The thing Dad and I did together was sing at the piano--never mind that neither of us could carry a tune. We were enthusiastic and hearty. Dad played out of several books--the Methodist hymnal, the American Heritage book of Favorite Songs, and a book that had everything from "Carry me back to my old Kentucky Home" to "Scotland's Burning, Scotland's Burning." We sang "Nearer my God to thee" and "Clementine" and--I particularly remember this, "Loch Lomond": Oh, ye take the high road, and I'll take the low,/ and I'll be in Scotland afore ye/But me and my true love/will never ever meet again/ on the bonny banks of Loch Lomond." My love of all things Scottish, of course, comes from my dad, who was fiercely proud of his MacBain Scottish heritage all his life.
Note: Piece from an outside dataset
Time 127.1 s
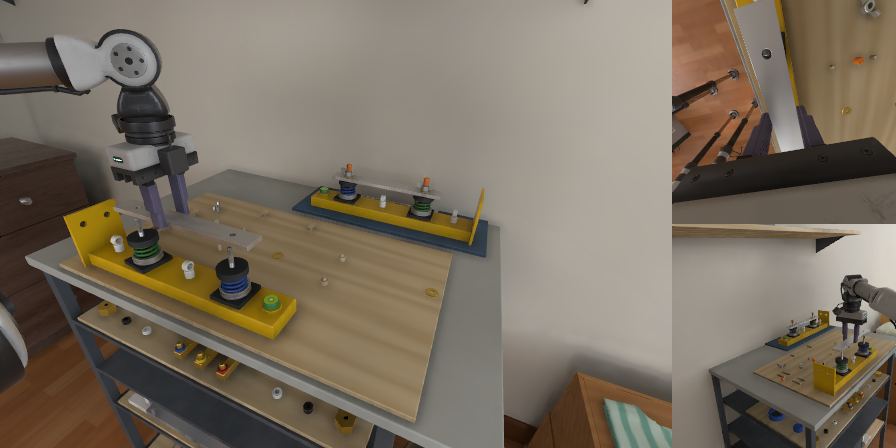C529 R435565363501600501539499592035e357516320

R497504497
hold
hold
Dad didn't play by ear, but there was one song he played from memory, "Red Wing." I never saw music or words for it. But Bob's title made me think of that song, so I looked it up on the Web today: it was copyrighted in 1907, is about Red Wing's love for Hiawatha, and has been sung by a variety of performers. The lyrics I remember are

Oh, the moon shines tonight on pretty Red Wing
the breeze is sighing,
the night bird's crying.
For afar 'neath his star
Her brave is sleeping
While Red Wing's weeping her heart away.

I'm not sure where a Canuck learned that song about American Indian lore, but he played it with gusto. Every once in a while, it comes to my mind and then the tune is stuck in my head for a while. But I like that. It brings back one of the best memories of Dad, who has been gone since 1979.
Bob Reed's title comes from a totally different song, "The Red-Winged Blackbird," written by Billy Edd Wheeler and sung by Joan Collins in the '60s. I'm a big Joan Collins' fan so I'm sure I'd like it. I looked it up on the web too and found lots of offers to make it the ring-tone on your cell phone. What is the world coming to?
Personally I'd like to have the Red Wing melody on my cell phone--it would be a nice reminder of good times.